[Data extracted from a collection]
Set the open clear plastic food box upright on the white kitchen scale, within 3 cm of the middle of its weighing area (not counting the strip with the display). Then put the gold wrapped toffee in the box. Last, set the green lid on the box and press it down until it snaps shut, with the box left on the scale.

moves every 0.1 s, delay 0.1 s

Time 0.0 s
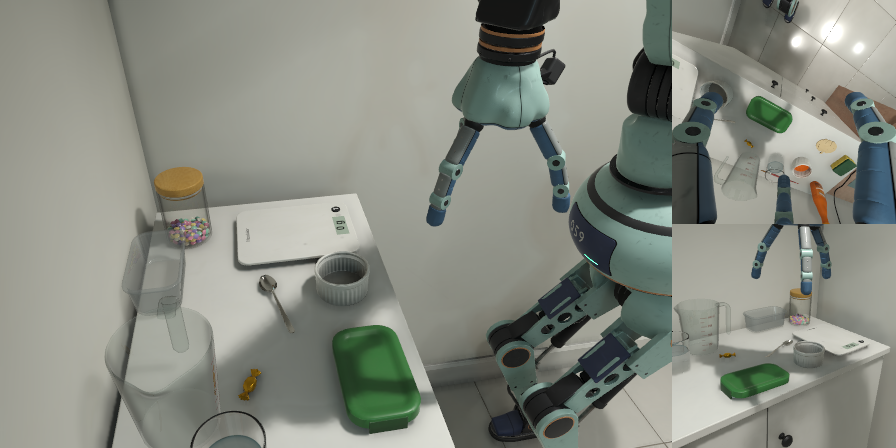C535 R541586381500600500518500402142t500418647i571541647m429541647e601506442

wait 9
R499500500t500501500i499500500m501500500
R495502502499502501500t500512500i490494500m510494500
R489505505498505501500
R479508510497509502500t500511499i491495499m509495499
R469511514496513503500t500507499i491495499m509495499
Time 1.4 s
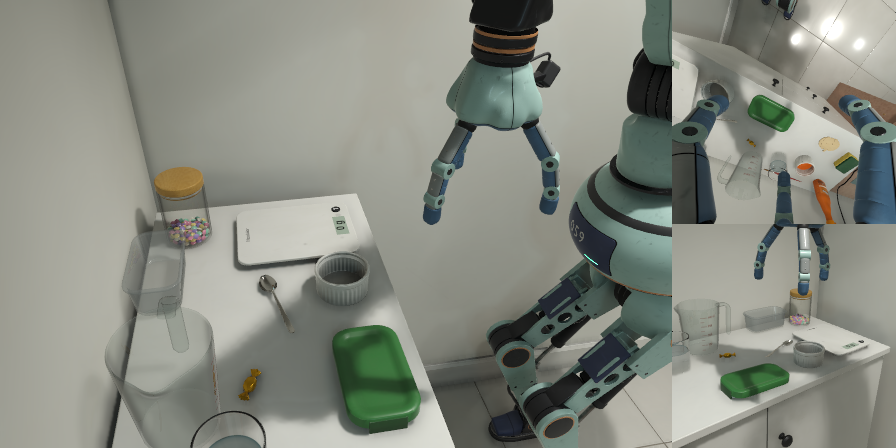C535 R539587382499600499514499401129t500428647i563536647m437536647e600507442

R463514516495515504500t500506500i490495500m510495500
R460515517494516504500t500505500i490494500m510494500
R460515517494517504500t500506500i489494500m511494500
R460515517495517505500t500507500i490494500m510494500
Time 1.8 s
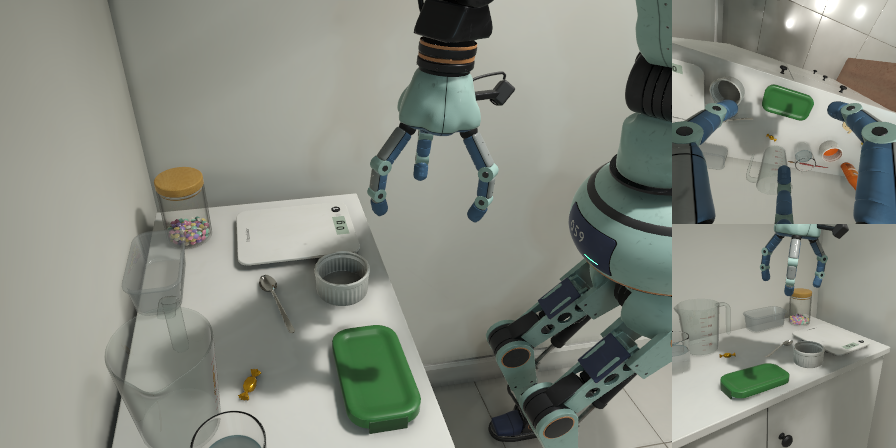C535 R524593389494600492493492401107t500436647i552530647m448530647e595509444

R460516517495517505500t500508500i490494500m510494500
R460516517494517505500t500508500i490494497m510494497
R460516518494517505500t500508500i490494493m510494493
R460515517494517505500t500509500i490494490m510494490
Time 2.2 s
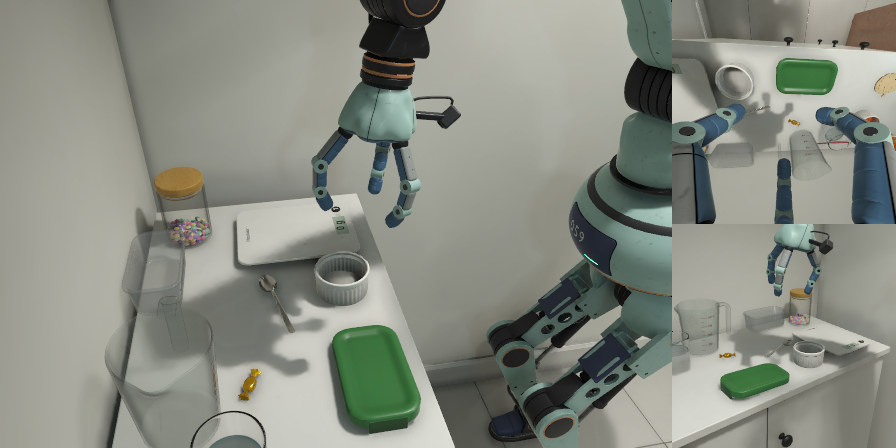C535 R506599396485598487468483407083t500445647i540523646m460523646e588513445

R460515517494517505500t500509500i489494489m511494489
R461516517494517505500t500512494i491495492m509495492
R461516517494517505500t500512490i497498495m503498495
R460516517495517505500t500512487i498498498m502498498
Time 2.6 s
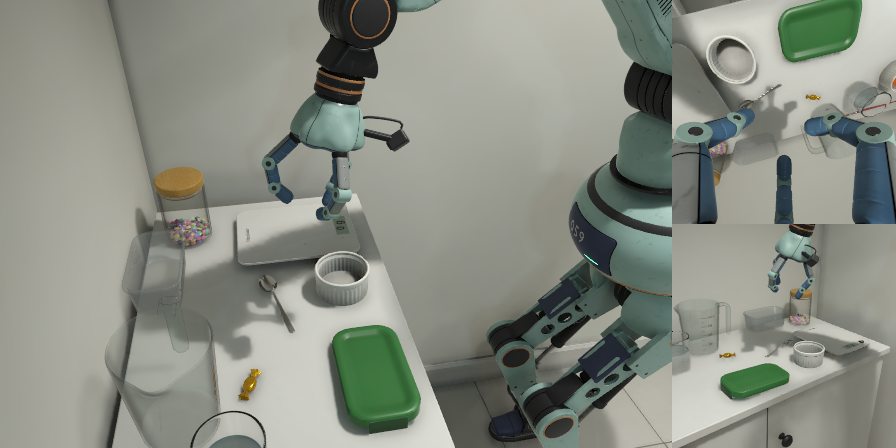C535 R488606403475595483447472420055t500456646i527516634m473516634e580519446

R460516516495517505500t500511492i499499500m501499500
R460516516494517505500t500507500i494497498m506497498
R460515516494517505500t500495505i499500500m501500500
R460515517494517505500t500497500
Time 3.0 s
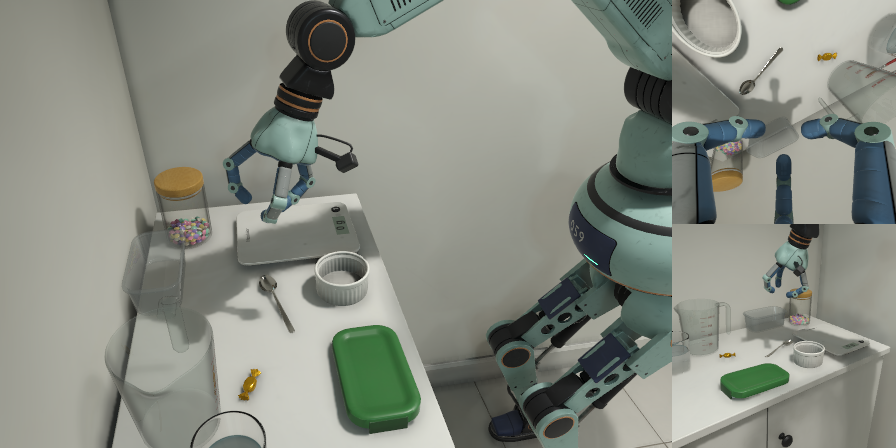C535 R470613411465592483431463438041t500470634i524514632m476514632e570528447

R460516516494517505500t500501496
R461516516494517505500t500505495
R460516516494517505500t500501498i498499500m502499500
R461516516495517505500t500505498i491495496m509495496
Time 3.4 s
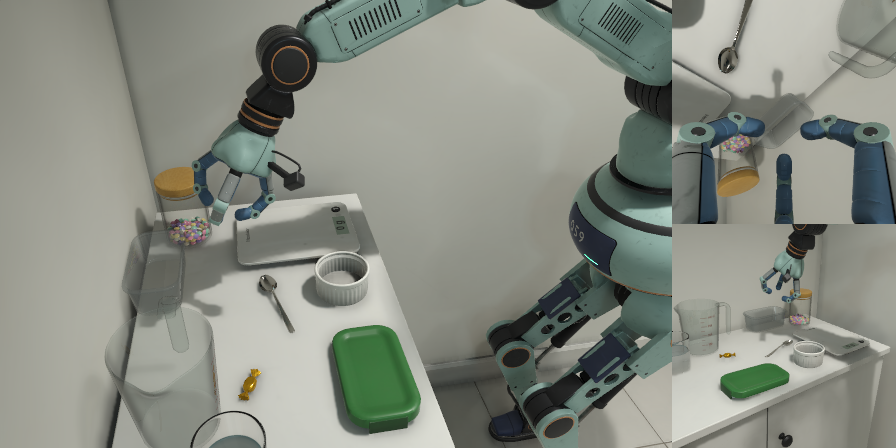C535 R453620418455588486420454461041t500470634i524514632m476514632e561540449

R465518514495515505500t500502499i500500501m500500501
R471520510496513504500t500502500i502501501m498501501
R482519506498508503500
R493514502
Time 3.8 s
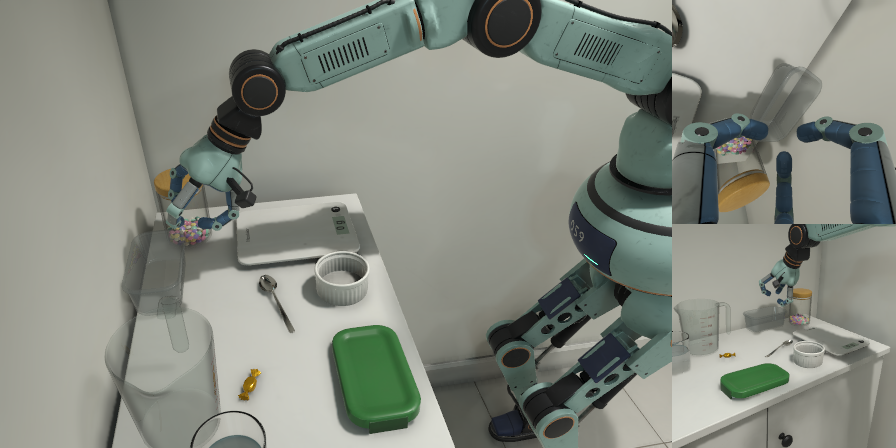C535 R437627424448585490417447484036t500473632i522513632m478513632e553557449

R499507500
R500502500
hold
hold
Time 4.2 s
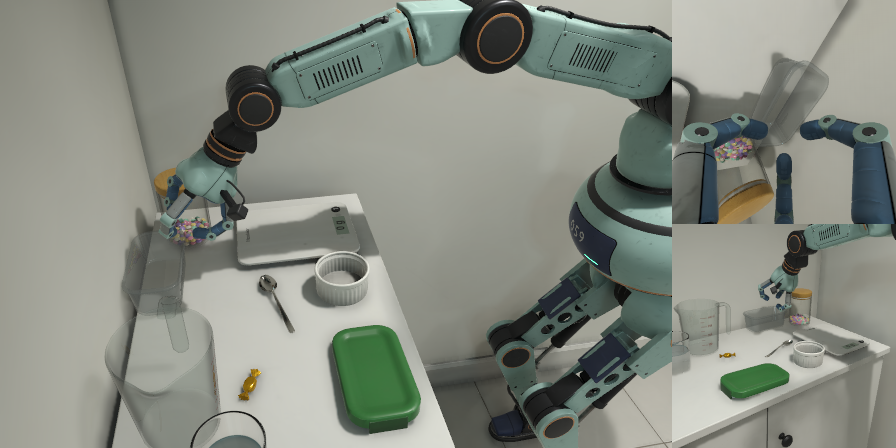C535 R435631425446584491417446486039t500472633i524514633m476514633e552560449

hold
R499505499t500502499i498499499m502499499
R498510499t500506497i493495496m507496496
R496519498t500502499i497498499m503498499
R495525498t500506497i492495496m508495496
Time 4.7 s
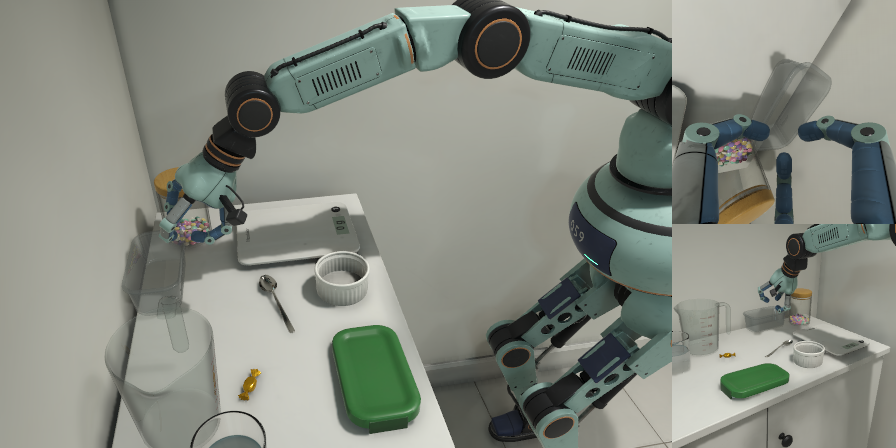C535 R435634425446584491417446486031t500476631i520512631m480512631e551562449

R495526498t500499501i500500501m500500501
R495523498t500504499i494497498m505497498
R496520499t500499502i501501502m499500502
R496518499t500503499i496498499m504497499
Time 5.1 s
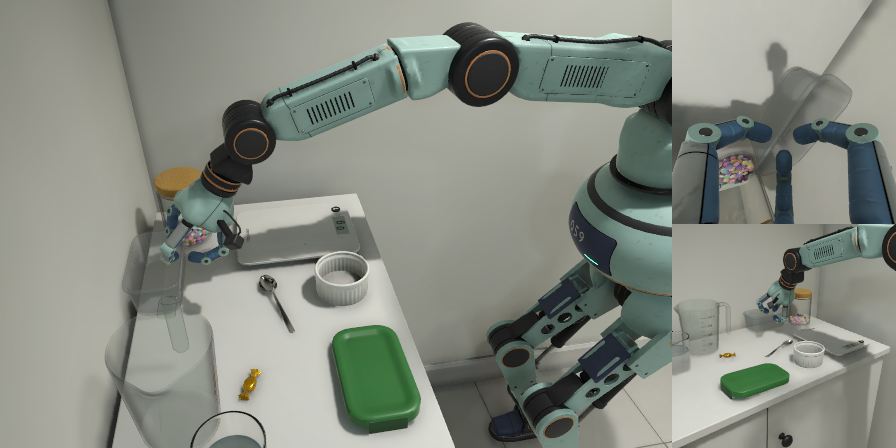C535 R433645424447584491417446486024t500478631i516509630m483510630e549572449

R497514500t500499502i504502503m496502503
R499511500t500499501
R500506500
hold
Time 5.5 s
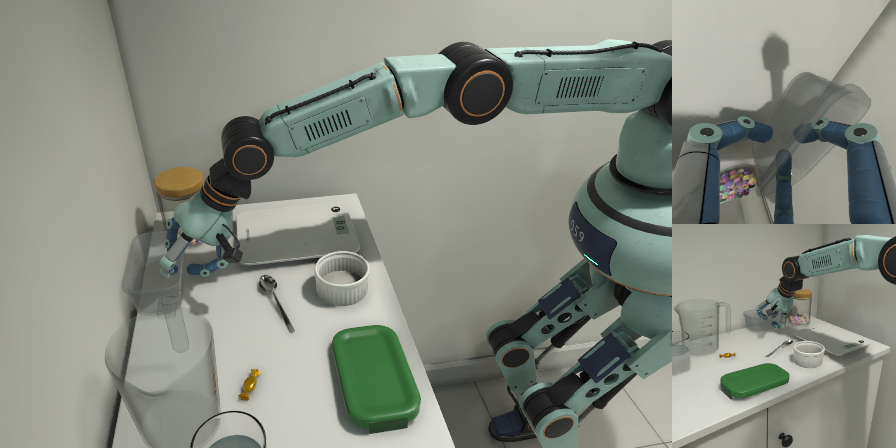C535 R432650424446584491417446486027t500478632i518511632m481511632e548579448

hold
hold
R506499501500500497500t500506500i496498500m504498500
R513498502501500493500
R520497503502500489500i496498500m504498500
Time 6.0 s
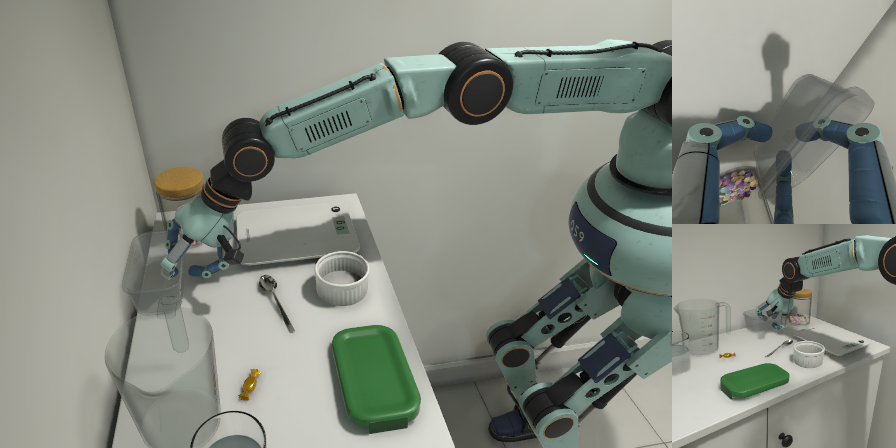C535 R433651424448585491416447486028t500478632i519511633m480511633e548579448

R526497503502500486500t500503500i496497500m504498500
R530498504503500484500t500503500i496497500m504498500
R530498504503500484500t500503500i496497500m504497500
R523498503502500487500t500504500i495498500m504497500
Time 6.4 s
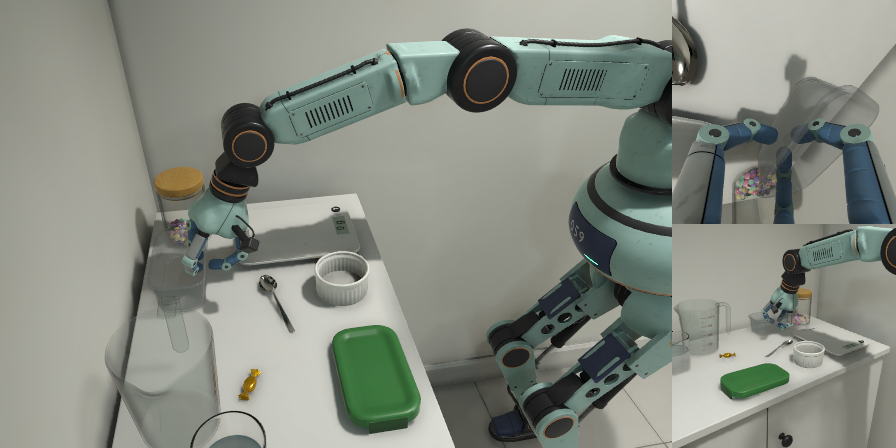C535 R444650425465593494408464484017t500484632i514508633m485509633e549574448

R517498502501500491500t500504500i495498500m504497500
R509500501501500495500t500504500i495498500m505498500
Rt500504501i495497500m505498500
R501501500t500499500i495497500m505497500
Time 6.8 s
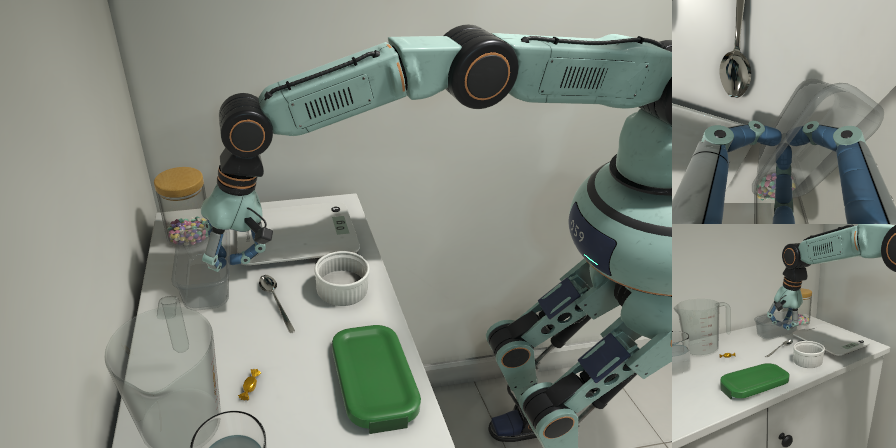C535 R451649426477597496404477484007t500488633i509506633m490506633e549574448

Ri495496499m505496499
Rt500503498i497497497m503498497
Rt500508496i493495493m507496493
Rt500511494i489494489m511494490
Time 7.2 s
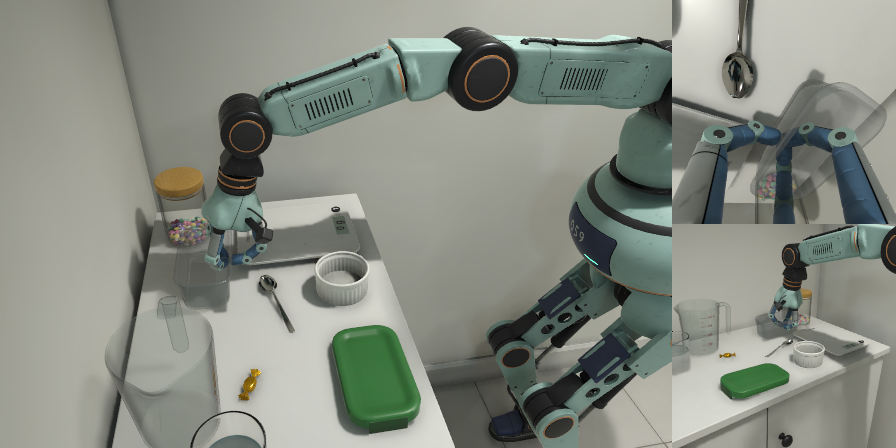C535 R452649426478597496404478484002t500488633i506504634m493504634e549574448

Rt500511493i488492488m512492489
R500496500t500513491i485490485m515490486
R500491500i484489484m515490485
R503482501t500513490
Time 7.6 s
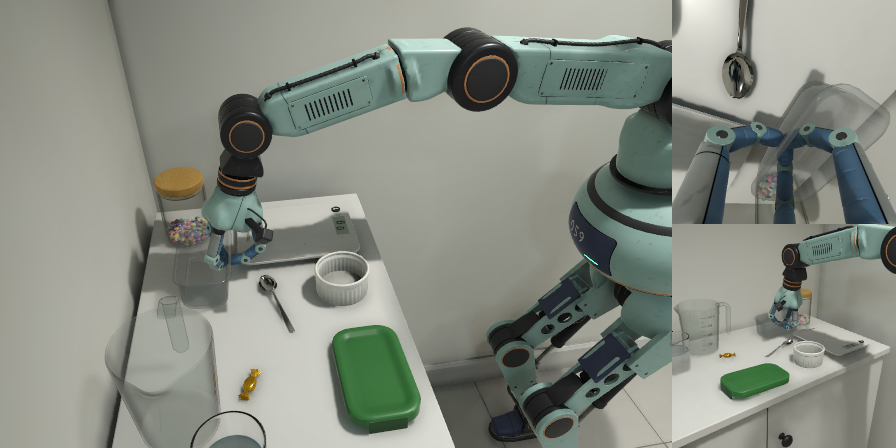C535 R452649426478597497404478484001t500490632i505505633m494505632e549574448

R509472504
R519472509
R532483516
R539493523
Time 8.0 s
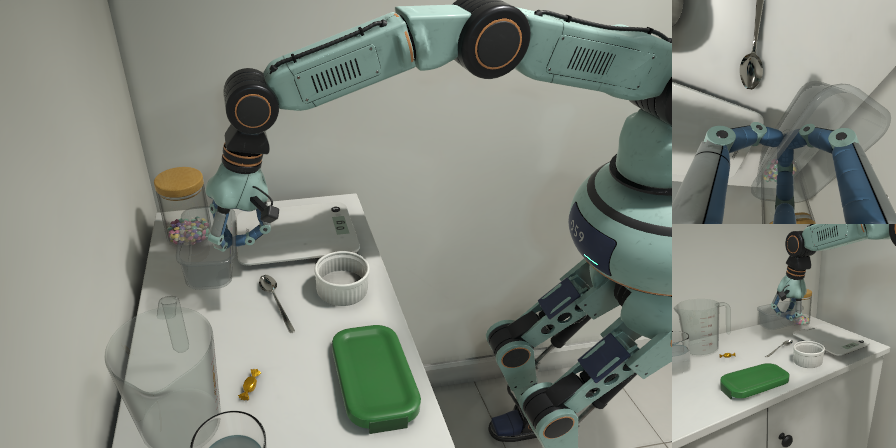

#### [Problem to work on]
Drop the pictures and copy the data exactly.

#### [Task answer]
Set the open clear plastic food box upright on the white kitchen scale, within 3 cm of the middle of its weighing area (not counting the strip with the display). Then put the gold wrapped toffee in the box. Last, set the green lid on the box and press it down until it snaps shut, with the box left on the scale.

moves every 0.1 s, delay 0.1 s

Time 0.0 s
C535 R541586381500600500518500402142t500418647i571541647m429541647e601506442

wait 9
R499500500t500501500i499500500m501500500
R495502502499502501500t500512500i490494500m510494500
R489505505498505501500
R479508510497509502500t500511499i491495499m509495499
R469511514496513503500t500507499i491495499m509495499
Time 1.4 s
C535 R539587382499600499514499401129t500428647i563536647m437536647e600507442

R463514516495515504500t500506500i490495500m510495500
R460515517494516504500t500505500i490494500m510494500
R460515517494517504500t500506500i489494500m511494500
R460515517495517505500t500507500i490494500m510494500
Time 1.8 s
C535 R524593389494600492493492401107t500436647i552530647m448530647e595509444

R460516517495517505500t500508500i490494500m510494500
R460516517494517505500t500508500i490494497m510494497
R460516518494517505500t500508500i490494493m510494493
R460515517494517505500t500509500i490494490m510494490
Time 2.2 s
C535 R506599396485598487468483407083t500445647i540523646m460523646e588513445

R460515517494517505500t500509500i489494489m511494489
R461516517494517505500t500512494i491495492m509495492
R461516517494517505500t500512490i497498495m503498495
R460516517495517505500t500512487i498498498m502498498
Time 2.6 s
C535 R488606403475595483447472420055t500456646i527516634m473516634e580519446

R460516516495517505500t500511492i499499500m501499500
R460516516494517505500t500507500i494497498m506497498
R460515516494517505500t500495505i499500500m501500500
R460515517494517505500t500497500
Time 3.0 s
C535 R470613411465592483431463438041t500470634i524514632m476514632e570528447

R460516516494517505500t500501496
R461516516494517505500t500505495
R460516516494517505500t500501498i498499500m502499500
R461516516495517505500t500505498i491495496m509495496
Time 3.4 s
C535 R453620418455588486420454461041t500470634i524514632m476514632e561540449

R465518514495515505500t500502499i500500501m500500501
R471520510496513504500t500502500i502501501m498501501
R482519506498508503500
R493514502
Time 3.8 s
C535 R437627424448585490417447484036t500473632i522513632m478513632e553557449

R499507500
R500502500
hold
hold
Time 4.2 s
C535 R435631425446584491417446486039t500472633i524514633m476514633e552560449

hold
R499505499t500502499i498499499m502499499
R498510499t500506497i493495496m507496496
R496519498t500502499i497498499m503498499
R495525498t500506497i492495496m508495496
Time 4.7 s
C535 R435634425446584491417446486031t500476631i520512631m480512631e551562449

R495526498t500499501i500500501m500500501
R495523498t500504499i494497498m505497498
R496520499t500499502i501501502m499500502
R496518499t500503499i496498499m504497499
Time 5.1 s
C535 R433645424447584491417446486024t500478631i516509630m483510630e549572449

R497514500t500499502i504502503m496502503
R499511500t500499501
R500506500
hold
Time 5.5 s
C535 R432650424446584491417446486027t500478632i518511632m481511632e548579448

hold
hold
R506499501500500497500t500506500i496498500m504498500
R513498502501500493500
R520497503502500489500i496498500m504498500
Time 6.0 s
C535 R433651424448585491416447486028t500478632i519511633m480511633e548579448

R526497503502500486500t500503500i496497500m504498500
R530498504503500484500t500503500i496497500m504498500
R530498504503500484500t500503500i496497500m504497500
R523498503502500487500t500504500i495498500m504497500
Time 6.4 s
C535 R444650425465593494408464484017t500484632i514508633m485509633e549574448

R517498502501500491500t500504500i495498500m504497500
R509500501501500495500t500504500i495498500m505498500
Rt500504501i495497500m505498500
R501501500t500499500i495497500m505497500
Time 6.8 s
C535 R451649426477597496404477484007t500488633i509506633m490506633e549574448

Ri495496499m505496499
Rt500503498i497497497m503498497
Rt500508496i493495493m507496493
Rt500511494i489494489m511494490
Time 7.2 s
C535 R452649426478597496404478484002t500488633i506504634m493504634e549574448

Rt500511493i488492488m512492489
R500496500t500513491i485490485m515490486
R500491500i484489484m515490485
R503482501t500513490
Time 7.6 s
C535 R452649426478597497404478484001t500490632i505505633m494505632e549574448

R509472504
R519472509
R532483516
R539493523
Time 8.0 s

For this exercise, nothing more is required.